Tapping these funds may be problematic on several accounts. Withdrawals from retirement accounts are generally taxable. If you are under 59 ½, the withdrawals can be subject to penalties in addition to the taxes due. This becomes an expensive source of funds and may throw your retirement off track.
If you must tap your 401(k), consider a loan if your employer's plan offers this option. There are no taxes due on the loan as long as its repaid according to the terms set forth in the Plan. You can continue to contribute to your retirement while also paying down the loan. The potential danger here, however, is that if you leave this employer for any reason prior to repayment, the loan could become due. If not repaid, the loan might become a taxable distribution.

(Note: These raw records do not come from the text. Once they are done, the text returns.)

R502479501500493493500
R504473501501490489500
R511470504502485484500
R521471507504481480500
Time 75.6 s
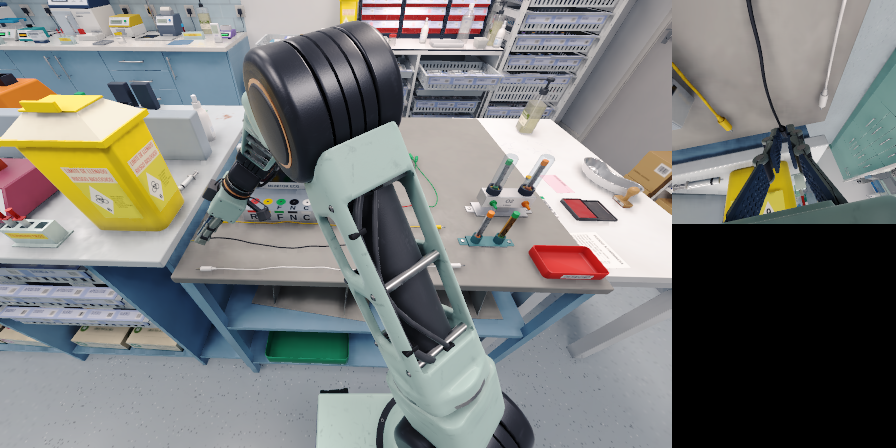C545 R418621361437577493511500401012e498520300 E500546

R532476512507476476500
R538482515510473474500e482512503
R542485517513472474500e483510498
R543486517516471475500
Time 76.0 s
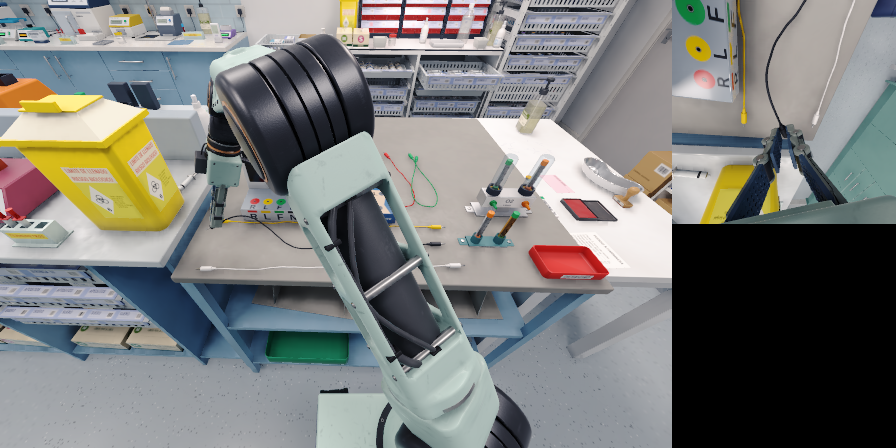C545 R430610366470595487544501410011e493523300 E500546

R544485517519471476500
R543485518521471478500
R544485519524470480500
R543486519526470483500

Benz says, “For people still accumulating assets for retirement, incurring high out-of-pocket costs related to a natural disaster has the potential to reduce the ability to save. In a worst-case scenario, an individual might have to raid his or her retirement account prematurely, resulting in taxes and early-withdrawal penalties.”
“During retirement, it's easy to tap retirement accounts like IRAs without incurring penalties," Benz adds, "but there can certainly be disadvantages to taking large withdrawals to pay for unanticipated, uninsured expenses. On the short list of drawbacks would be that taking too much from a retirement account early in retirement could leave an insufficient amount in place for the later retirement years. In addition, higher-than-anticipated withdrawals from tax-deferred accounts can lead to high tax bills.”
Salvaging your retirement
For those of you who are still working and accumulating assets for retirement, it can be critical to resume/continue adding to your 401(k) and other retirement accounts as soon as possible. While your lives and perhaps your careers may suffer short-term disruption, the biggest single determinant of retirement success is the amount you save and contribute while working.
For those who are already retired or who are on the cusp of retirement, you may face difficult choices. Depending upon your situation, the disaster may cause a minor hiccup in your lives or could lead to larger financial problems. It's important to assess what's been lost, the cost of replacement or moving on and, most importantly, to assess all financial resources available to you.
If you work with a financial advisor, his or her advice can be invaluable. Be sure to discuss any pre-disaster planning at your next meeting, and in the event of a disaster, your advisor can be your go-to source for getting your financial and retirement planning back on track.